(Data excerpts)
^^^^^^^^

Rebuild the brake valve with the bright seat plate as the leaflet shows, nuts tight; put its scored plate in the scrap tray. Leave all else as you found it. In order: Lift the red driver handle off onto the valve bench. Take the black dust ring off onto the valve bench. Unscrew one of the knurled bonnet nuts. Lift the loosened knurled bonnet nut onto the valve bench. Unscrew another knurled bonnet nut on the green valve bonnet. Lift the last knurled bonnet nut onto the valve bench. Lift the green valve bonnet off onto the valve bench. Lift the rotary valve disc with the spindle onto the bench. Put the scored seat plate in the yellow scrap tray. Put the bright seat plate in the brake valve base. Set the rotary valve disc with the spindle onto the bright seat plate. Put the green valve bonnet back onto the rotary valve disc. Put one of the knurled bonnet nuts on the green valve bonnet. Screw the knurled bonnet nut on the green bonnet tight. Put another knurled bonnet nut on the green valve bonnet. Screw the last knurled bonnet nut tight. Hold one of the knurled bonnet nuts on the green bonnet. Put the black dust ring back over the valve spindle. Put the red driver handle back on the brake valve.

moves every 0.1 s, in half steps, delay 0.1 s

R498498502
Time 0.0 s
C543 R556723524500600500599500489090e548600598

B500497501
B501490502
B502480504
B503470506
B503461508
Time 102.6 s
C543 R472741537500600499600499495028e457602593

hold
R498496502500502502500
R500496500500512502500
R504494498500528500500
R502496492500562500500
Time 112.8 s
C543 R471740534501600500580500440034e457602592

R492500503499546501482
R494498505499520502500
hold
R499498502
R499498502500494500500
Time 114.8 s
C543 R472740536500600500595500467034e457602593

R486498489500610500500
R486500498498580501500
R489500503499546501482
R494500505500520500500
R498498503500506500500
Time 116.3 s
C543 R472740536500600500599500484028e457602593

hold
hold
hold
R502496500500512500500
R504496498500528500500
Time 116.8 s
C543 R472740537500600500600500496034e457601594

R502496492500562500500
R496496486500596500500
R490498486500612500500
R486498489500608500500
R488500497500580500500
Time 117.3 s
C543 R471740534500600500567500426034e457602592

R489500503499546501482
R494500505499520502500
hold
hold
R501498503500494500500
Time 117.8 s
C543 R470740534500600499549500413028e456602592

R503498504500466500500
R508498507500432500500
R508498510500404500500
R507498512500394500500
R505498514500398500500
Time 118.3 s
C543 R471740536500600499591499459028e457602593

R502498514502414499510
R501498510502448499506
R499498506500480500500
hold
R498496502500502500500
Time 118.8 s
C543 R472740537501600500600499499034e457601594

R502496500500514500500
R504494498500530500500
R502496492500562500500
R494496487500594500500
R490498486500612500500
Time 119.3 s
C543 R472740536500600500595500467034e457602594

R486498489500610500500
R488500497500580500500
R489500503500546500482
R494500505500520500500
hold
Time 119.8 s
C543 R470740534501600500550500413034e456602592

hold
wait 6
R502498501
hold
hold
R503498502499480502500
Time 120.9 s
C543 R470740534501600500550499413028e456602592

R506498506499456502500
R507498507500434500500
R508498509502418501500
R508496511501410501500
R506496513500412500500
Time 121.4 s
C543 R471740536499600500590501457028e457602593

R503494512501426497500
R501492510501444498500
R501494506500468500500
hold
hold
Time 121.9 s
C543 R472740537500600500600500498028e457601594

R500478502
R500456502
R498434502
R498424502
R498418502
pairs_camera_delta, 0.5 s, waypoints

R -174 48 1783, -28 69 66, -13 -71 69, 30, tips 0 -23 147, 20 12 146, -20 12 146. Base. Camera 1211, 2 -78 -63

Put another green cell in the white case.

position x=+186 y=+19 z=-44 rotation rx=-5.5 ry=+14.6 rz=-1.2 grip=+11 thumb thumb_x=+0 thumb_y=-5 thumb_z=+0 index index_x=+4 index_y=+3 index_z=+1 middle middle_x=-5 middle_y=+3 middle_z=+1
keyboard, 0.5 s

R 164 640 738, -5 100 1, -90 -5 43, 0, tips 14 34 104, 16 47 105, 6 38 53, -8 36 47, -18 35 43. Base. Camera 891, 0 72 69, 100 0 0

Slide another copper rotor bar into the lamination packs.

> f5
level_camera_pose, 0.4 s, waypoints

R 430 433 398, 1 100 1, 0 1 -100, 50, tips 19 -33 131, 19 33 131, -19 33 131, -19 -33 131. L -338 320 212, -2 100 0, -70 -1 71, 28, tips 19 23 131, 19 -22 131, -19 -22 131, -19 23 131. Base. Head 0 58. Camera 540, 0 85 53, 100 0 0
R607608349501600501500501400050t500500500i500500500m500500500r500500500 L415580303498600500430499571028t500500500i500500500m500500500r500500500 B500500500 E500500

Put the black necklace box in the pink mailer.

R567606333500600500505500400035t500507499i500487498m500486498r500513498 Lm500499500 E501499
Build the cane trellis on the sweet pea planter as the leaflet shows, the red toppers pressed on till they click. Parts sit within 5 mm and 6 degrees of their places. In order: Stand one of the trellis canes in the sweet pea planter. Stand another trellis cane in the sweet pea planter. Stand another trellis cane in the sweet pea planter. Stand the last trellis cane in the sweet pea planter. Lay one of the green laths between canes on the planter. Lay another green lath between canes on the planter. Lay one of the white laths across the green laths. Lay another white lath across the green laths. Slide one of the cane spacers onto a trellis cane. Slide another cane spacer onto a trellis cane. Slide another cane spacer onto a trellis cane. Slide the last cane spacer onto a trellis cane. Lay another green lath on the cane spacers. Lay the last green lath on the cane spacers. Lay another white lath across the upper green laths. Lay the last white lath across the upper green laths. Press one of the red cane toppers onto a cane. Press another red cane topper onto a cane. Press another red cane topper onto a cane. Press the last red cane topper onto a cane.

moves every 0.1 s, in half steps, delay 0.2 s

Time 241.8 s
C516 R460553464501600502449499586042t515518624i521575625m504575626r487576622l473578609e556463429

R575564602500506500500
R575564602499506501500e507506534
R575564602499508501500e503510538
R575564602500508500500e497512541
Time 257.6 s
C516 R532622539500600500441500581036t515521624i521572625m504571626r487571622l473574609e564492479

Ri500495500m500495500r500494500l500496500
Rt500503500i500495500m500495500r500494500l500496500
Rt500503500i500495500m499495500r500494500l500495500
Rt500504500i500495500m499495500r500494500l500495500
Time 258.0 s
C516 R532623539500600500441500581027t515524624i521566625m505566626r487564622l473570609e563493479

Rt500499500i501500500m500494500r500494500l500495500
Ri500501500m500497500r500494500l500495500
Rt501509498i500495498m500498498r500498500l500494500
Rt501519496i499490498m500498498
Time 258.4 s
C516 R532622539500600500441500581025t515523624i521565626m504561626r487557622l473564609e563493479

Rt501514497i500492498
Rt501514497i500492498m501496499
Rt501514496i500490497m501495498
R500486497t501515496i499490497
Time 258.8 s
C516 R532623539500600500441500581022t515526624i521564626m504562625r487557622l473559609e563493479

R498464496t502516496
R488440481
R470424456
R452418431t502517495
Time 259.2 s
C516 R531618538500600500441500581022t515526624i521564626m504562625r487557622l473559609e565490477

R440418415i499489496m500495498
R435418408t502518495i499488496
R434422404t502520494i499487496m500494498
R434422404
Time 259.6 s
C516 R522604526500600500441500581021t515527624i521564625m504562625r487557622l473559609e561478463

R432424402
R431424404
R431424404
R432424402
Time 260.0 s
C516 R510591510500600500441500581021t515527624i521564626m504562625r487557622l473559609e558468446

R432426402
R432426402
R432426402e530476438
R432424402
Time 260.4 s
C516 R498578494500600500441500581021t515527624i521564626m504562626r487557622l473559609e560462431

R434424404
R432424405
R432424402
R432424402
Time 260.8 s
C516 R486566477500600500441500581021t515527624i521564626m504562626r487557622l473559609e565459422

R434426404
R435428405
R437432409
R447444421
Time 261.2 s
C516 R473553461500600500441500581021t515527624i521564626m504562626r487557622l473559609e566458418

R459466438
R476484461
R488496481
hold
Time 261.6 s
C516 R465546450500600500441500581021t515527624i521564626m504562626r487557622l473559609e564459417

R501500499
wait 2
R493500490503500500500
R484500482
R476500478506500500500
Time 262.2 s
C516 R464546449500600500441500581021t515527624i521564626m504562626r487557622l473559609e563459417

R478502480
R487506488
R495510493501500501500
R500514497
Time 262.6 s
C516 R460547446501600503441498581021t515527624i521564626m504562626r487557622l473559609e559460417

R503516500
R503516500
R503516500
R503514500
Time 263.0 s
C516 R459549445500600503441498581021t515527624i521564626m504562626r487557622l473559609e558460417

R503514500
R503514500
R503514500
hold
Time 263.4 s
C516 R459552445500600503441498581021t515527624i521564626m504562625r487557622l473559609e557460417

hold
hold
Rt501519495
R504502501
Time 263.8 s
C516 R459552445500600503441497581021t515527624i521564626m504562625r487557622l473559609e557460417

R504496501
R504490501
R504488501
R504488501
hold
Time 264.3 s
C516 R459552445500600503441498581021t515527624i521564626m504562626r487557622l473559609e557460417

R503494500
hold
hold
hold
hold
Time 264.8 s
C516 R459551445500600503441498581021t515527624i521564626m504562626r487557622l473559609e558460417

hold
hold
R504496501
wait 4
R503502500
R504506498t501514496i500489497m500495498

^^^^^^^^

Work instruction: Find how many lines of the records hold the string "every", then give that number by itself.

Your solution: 2